Matthew Sinclair predicts the following trends for 2010:
There is always apprehension when an election is on the horizon, plus the UK has historically high debts. We can expect to see an increase in taxes, an increase in unemployment, particularly job losses in the public sector, as well as pay freezes. The underlying trend will be one of readjustment on property prices across all sectors of the market.
In 2009, the market has been driven by lack of supply. The second half of 2009 has shown an increase in transactional activity with the deals that have been done being predominantly cash-based. Going forward, buyers will continue to require a significant cash element to make a purchase and get the best deals. Lending has been tight and, whilst easing a little, will remain difficult to obtain.

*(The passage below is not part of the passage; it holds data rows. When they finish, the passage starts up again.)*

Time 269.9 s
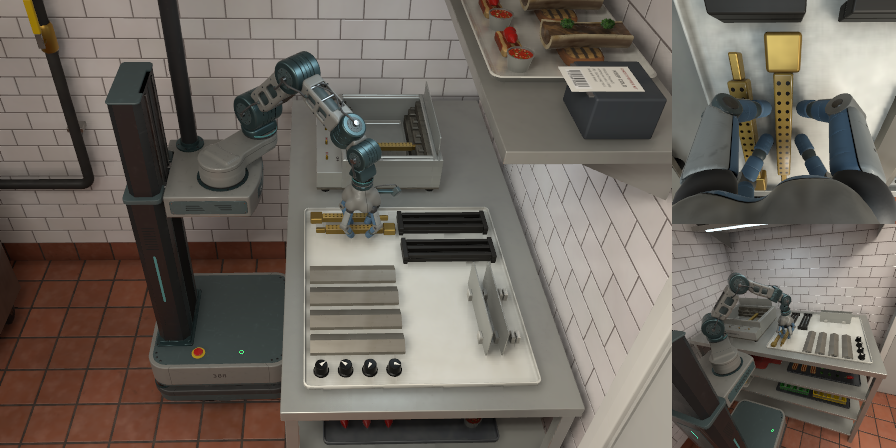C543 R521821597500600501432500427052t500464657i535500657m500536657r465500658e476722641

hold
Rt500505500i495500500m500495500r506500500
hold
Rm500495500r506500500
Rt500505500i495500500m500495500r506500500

The top end of the housing market, with properties costing upwards of £1million, will be hit hard again, and more property will become available. We can expect to see some large properties on the market, some of which hardly ever changes hands, both in terms of residential and rural properties, including farms and estates. We are already seeing this on a private basis. This is excellent news for purchasers who have specific criteria and have been waiting for some time for suitable properties to come on the market.
There remains a significant amount of top end property still available from the end of 2009 and, again, not all is openly advertised. We can expect to see reductions on these properties going forward.

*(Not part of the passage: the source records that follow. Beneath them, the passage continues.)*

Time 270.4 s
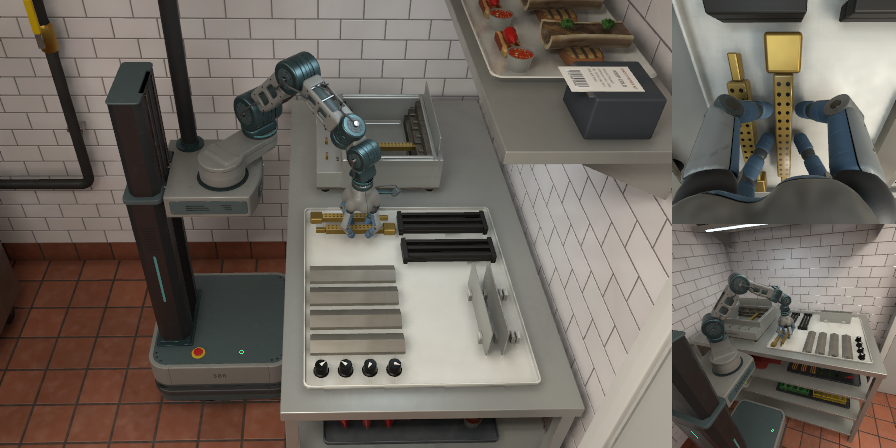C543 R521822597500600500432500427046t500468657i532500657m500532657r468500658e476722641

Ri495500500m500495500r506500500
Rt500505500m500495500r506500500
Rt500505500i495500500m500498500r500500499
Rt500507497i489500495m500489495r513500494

It is likely that there will be a period where supply outstrips demand and, if interest rates move upwards, that supply will continue to grow. Buyers will have more choice and prices will be more competitive.
We will see further downsizing and debt reduction on a personal level. For those purchasers who are in a position to buy in 2010, this is good news, as it will bring more property on to the available list.

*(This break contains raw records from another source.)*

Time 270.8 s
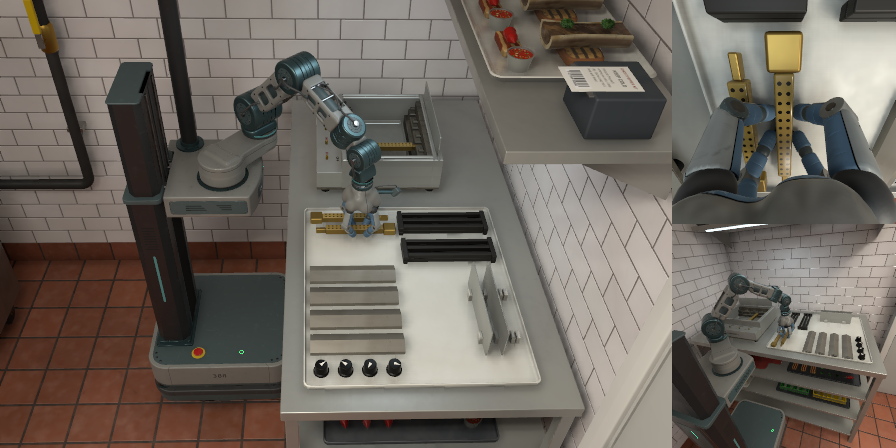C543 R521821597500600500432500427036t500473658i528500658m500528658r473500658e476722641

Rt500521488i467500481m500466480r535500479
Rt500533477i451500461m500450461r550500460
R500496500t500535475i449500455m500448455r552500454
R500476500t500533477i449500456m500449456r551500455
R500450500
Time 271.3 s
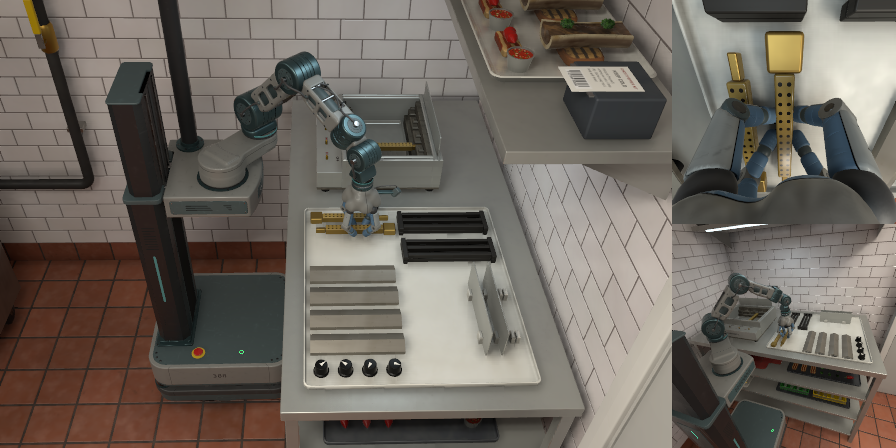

Income generation will be key for 2010. People will be looking to invest in something that will generate an income. Land and forestry will continue to do well and normally track the gold trend which is always seen as a safe environment for money. However, this will come under pressure with only the best land making good prices.
We predict that there will be more property offered on the market on a private basis. This is a trend we are beginning to see with property being lined up for sale for next year. This is good news for buyers if they have access to this market, for example through a property search agent.